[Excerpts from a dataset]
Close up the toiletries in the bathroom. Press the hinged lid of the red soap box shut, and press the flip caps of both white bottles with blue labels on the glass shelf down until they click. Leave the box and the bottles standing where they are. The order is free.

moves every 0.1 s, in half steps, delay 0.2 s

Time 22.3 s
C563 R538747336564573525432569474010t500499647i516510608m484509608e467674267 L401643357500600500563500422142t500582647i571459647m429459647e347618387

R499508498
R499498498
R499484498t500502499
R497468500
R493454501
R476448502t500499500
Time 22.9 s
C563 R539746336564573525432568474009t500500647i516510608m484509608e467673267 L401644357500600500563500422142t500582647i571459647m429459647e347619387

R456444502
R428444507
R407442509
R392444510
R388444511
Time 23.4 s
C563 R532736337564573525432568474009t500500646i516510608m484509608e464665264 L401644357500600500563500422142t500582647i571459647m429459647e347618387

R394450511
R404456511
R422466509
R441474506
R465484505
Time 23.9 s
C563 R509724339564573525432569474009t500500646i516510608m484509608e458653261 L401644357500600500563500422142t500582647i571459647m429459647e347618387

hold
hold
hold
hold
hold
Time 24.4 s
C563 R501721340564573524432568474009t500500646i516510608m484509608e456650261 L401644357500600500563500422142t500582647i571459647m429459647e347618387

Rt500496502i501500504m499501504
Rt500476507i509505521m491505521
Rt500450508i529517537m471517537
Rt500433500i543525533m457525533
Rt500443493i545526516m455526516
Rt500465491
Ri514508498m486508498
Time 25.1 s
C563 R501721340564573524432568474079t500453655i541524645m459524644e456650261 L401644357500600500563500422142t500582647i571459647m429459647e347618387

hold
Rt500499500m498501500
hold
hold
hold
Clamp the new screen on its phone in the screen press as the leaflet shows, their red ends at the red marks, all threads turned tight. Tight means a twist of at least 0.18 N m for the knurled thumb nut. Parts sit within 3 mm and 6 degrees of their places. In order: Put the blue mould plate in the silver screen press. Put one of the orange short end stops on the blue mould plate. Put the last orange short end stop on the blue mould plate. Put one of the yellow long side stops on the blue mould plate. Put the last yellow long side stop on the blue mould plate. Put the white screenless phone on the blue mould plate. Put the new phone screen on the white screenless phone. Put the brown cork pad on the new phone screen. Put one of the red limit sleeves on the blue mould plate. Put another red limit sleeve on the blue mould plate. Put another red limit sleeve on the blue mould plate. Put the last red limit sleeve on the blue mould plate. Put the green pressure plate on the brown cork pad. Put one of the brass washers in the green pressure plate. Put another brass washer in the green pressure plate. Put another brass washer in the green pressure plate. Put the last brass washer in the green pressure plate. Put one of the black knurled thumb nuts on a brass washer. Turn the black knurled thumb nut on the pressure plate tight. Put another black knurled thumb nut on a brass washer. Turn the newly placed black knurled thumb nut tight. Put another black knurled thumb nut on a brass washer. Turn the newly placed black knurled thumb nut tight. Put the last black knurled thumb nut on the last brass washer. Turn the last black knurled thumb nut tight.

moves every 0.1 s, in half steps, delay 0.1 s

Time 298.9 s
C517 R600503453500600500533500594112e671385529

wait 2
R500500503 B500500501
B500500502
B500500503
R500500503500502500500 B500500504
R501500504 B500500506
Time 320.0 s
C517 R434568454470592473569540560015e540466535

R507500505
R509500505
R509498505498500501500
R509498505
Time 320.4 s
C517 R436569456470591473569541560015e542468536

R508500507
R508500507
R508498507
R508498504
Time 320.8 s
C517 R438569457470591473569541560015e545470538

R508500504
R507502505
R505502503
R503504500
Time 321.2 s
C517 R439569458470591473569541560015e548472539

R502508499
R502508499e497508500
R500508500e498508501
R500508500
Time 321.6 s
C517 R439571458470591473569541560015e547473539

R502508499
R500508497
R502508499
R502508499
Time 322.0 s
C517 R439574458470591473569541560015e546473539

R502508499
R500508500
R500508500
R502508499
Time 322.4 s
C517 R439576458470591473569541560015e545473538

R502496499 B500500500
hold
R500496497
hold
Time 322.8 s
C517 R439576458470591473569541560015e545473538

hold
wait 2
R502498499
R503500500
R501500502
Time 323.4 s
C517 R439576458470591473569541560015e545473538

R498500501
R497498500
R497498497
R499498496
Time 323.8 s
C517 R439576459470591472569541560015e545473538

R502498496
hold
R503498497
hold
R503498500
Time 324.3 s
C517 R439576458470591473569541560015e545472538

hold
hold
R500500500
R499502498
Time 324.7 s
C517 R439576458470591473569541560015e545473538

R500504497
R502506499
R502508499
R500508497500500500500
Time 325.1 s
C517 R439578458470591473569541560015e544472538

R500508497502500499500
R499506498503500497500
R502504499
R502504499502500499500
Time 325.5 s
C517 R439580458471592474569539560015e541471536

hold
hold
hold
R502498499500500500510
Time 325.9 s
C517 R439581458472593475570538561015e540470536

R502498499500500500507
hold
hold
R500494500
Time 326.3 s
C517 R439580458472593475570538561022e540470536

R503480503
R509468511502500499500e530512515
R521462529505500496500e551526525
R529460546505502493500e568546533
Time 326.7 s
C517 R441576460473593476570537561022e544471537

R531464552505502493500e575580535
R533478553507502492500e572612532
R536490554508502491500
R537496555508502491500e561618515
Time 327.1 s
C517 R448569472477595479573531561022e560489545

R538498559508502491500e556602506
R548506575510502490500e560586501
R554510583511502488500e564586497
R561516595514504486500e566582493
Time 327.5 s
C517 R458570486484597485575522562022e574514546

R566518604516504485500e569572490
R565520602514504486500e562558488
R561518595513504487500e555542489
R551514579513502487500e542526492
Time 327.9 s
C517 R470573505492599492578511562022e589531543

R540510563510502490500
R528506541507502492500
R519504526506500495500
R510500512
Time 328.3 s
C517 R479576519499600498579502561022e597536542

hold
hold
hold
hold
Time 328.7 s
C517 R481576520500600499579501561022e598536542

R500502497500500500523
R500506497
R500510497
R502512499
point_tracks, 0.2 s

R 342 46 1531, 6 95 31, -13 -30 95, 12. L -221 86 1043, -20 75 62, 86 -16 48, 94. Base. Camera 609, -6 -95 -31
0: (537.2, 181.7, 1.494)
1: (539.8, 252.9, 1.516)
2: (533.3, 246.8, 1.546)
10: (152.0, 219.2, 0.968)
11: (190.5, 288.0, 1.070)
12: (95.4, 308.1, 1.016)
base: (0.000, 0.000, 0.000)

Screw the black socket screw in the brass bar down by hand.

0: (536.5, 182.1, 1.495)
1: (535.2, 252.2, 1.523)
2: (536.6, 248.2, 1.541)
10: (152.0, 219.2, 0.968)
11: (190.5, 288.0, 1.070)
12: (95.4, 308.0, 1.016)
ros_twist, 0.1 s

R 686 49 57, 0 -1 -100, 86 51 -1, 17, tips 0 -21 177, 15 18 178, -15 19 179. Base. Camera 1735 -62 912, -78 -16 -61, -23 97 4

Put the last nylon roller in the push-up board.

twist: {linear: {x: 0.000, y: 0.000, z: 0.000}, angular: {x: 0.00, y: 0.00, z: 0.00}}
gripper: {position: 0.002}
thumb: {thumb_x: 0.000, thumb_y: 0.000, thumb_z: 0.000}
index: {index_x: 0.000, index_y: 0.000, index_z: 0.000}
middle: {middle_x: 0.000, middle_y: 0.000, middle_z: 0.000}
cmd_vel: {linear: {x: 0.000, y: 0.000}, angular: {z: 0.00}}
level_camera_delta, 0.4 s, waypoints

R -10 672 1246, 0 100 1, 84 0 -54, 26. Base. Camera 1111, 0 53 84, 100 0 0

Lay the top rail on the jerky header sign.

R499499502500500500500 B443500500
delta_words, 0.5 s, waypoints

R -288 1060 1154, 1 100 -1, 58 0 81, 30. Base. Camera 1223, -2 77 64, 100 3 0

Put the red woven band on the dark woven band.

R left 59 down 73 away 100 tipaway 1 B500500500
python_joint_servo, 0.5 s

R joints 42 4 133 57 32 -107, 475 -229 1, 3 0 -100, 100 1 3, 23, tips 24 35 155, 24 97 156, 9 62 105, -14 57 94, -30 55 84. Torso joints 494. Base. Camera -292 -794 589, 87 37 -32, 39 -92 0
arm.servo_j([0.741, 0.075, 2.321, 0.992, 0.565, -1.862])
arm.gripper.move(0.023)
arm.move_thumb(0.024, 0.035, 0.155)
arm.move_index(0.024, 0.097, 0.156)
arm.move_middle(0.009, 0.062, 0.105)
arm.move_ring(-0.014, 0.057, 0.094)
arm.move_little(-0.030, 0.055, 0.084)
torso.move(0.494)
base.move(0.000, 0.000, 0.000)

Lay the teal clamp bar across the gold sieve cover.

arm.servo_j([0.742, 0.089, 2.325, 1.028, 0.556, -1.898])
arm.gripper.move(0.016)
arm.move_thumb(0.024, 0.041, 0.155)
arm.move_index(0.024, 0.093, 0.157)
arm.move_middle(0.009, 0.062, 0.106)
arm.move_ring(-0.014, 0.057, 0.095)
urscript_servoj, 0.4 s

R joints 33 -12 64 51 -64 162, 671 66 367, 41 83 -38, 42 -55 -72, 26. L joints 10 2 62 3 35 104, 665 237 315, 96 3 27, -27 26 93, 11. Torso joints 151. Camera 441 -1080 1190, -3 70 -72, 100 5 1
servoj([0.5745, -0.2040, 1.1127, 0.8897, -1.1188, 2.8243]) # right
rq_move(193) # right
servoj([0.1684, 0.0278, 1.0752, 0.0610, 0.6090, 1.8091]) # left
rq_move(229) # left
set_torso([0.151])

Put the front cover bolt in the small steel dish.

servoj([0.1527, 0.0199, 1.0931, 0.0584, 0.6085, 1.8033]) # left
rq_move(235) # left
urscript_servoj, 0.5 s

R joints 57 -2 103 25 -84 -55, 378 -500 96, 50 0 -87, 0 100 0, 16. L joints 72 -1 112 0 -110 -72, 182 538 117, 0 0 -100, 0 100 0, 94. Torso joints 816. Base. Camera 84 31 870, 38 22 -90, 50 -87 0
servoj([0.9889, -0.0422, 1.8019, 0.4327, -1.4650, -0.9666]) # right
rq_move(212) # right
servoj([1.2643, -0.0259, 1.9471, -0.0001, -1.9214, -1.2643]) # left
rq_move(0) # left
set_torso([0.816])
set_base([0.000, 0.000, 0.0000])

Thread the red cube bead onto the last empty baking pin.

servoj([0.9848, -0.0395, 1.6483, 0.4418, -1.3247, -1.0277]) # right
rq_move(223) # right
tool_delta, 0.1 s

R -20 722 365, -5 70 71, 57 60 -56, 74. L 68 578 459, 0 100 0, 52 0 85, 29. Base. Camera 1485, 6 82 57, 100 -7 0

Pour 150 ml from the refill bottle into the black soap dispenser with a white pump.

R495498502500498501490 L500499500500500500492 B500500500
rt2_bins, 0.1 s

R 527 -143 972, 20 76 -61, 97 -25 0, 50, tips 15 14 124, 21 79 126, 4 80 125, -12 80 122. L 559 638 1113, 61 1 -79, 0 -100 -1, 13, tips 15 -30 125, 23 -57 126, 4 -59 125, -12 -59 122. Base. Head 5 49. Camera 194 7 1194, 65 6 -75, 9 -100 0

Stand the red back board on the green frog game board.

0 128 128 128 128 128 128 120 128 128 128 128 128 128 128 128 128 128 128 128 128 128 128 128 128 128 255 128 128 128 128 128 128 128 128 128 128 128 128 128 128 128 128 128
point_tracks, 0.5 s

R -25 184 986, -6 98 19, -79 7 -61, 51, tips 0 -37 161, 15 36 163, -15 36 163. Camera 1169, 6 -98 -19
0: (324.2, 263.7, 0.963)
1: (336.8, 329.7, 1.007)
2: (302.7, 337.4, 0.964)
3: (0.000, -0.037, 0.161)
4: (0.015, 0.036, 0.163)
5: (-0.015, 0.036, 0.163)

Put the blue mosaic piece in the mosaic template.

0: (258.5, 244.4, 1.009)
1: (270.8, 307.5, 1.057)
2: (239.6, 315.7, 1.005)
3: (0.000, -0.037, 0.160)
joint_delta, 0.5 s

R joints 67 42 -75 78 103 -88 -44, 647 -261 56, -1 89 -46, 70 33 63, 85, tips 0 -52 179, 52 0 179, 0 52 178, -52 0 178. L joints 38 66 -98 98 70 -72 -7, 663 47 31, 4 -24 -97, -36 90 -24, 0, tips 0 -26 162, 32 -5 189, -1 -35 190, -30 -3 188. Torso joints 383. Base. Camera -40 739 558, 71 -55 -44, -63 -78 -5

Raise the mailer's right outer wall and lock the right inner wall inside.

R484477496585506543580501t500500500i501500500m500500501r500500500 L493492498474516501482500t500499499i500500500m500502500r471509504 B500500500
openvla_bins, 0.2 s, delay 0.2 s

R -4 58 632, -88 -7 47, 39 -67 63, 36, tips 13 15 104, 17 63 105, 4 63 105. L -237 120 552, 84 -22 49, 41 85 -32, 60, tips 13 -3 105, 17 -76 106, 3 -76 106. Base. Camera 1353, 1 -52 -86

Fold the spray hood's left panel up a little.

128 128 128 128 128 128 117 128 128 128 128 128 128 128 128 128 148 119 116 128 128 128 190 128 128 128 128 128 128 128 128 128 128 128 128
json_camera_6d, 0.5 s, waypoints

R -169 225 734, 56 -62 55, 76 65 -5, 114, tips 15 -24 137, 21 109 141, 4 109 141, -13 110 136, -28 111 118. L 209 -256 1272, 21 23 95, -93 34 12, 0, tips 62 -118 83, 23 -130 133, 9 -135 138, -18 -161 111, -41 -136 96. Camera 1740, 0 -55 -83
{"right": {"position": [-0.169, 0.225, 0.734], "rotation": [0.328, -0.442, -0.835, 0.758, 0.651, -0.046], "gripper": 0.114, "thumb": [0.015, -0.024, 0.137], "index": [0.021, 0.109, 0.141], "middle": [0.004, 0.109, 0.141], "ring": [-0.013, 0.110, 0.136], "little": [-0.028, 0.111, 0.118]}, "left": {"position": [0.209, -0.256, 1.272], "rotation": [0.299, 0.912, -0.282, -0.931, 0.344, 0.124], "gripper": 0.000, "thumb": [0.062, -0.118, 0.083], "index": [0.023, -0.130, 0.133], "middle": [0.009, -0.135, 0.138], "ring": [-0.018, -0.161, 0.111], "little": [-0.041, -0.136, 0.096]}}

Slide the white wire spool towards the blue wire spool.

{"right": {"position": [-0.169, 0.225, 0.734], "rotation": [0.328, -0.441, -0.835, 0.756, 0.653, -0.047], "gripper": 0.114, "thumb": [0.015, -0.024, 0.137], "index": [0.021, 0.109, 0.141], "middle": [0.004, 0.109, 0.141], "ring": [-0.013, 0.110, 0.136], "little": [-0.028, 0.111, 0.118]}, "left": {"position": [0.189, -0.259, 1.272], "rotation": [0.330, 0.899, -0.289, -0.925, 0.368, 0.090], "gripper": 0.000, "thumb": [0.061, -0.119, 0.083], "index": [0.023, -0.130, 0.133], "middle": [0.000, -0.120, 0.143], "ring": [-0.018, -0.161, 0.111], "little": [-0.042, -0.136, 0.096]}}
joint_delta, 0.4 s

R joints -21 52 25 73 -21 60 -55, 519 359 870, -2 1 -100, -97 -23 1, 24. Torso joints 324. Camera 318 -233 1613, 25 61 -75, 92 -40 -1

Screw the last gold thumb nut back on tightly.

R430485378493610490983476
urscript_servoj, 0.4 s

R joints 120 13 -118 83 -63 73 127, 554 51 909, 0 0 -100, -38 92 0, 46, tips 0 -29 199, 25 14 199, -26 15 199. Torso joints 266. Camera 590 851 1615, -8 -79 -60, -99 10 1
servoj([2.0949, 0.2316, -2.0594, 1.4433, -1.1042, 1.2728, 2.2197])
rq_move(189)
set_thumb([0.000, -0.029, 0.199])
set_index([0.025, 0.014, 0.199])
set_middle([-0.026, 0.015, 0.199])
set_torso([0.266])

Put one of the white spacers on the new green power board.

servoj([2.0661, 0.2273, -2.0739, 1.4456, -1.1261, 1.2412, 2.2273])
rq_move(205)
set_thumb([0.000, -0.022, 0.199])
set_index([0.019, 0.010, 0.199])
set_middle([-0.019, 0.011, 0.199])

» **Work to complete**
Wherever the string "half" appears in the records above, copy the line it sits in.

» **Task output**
moves every 0.1 s, in half steps, delay 0.2 s
moves every 0.1 s, in half steps, delay 0.1 s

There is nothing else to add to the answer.